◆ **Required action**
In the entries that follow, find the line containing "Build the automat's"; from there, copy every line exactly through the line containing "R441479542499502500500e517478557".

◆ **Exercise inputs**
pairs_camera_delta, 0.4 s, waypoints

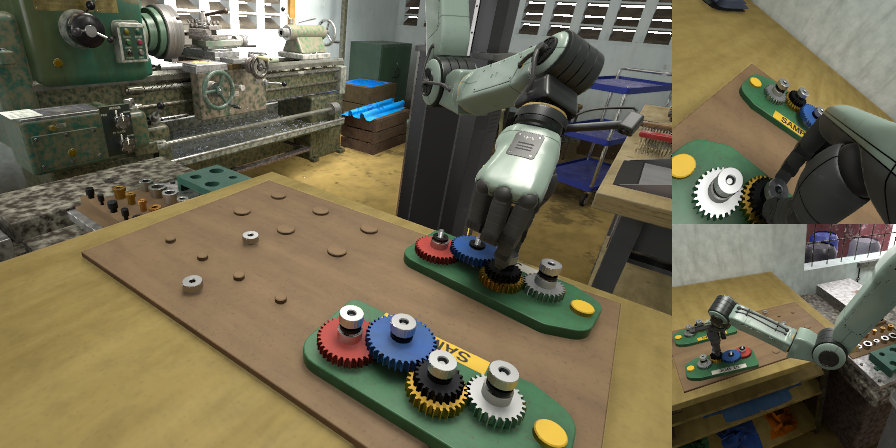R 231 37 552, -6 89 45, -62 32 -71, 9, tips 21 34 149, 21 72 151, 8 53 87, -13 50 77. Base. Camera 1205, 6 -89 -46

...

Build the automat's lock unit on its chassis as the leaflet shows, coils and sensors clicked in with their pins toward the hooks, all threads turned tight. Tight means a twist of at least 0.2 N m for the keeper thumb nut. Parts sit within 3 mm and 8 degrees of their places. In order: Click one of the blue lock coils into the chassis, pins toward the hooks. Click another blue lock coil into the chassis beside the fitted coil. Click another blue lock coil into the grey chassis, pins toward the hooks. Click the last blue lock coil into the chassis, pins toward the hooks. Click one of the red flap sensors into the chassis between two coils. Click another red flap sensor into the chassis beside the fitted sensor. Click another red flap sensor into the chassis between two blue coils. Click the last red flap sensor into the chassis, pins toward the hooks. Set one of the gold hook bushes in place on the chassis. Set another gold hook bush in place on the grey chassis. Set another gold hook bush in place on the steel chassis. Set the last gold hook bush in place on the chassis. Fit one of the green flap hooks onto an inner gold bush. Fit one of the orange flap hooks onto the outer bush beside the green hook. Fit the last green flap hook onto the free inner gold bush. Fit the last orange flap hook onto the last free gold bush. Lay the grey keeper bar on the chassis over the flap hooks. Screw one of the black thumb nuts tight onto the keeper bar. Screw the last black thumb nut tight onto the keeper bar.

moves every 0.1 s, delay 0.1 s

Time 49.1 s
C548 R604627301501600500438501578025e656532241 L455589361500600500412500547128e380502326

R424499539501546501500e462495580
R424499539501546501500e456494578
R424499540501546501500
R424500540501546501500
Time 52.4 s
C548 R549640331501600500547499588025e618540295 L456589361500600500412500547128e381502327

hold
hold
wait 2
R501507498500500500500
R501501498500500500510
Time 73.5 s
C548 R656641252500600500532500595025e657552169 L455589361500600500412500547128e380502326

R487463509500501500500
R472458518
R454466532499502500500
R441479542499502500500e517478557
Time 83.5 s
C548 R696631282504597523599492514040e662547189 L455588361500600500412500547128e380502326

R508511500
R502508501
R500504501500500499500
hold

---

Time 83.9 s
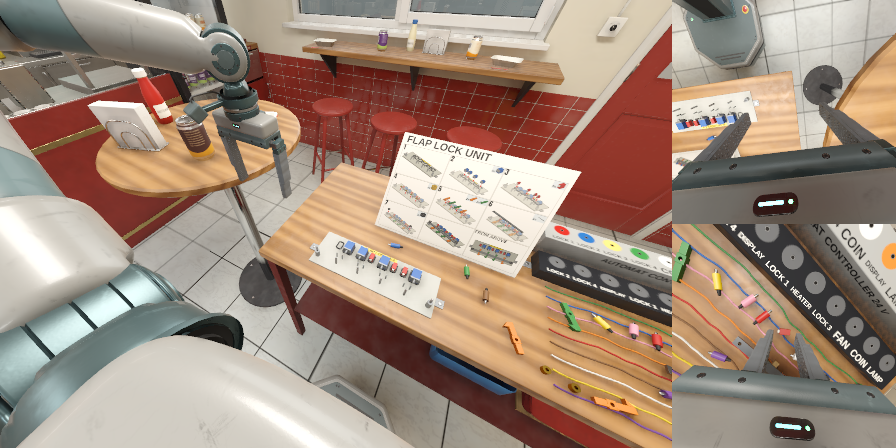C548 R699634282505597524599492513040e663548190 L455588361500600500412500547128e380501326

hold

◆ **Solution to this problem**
Build the automat's lock unit on its chassis as the leaflet shows, coils and sensors clicked in with their pins toward the hooks, all threads turned tight. Tight means a twist of at least 0.2 N m for the keeper thumb nut. Parts sit within 3 mm and 8 degrees of their places. In order: Click one of the blue lock coils into the chassis, pins toward the hooks. Click another blue lock coil into the chassis beside the fitted coil. Click another blue lock coil into the grey chassis, pins toward the hooks. Click the last blue lock coil into the chassis, pins toward the hooks. Click one of the red flap sensors into the chassis between two coils. Click another red flap sensor into the chassis beside the fitted sensor. Click another red flap sensor into the chassis between two blue coils. Click the last red flap sensor into the chassis, pins toward the hooks. Set one of the gold hook bushes in place on the chassis. Set another gold hook bush in place on the grey chassis. Set another gold hook bush in place on the steel chassis. Set the last gold hook bush in place on the chassis. Fit one of the green flap hooks onto an inner gold bush. Fit one of the orange flap hooks onto the outer bush beside the green hook. Fit the last green flap hook onto the free inner gold bush. Fit the last orange flap hook onto the last free gold bush. Lay the grey keeper bar on the chassis over the flap hooks. Screw one of the black thumb nuts tight onto the keeper bar. Screw the last black thumb nut tight onto the keeper bar.

moves every 0.1 s, delay 0.1 s

Time 49.1 s
C548 R604627301501600500438501578025e656532241 L455589361500600500412500547128e380502326

R424499539501546501500e462495580
R424499539501546501500e456494578
R424499540501546501500
R424500540501546501500
Time 52.4 s
C548 R549640331501600500547499588025e618540295 L456589361500600500412500547128e381502327

hold
hold
wait 2
R501507498500500500500
R501501498500500500510
Time 73.5 s
C548 R656641252500600500532500595025e657552169 L455589361500600500412500547128e380502326

R487463509500501500500
R472458518
R454466532499502500500
R441479542499502500500e517478557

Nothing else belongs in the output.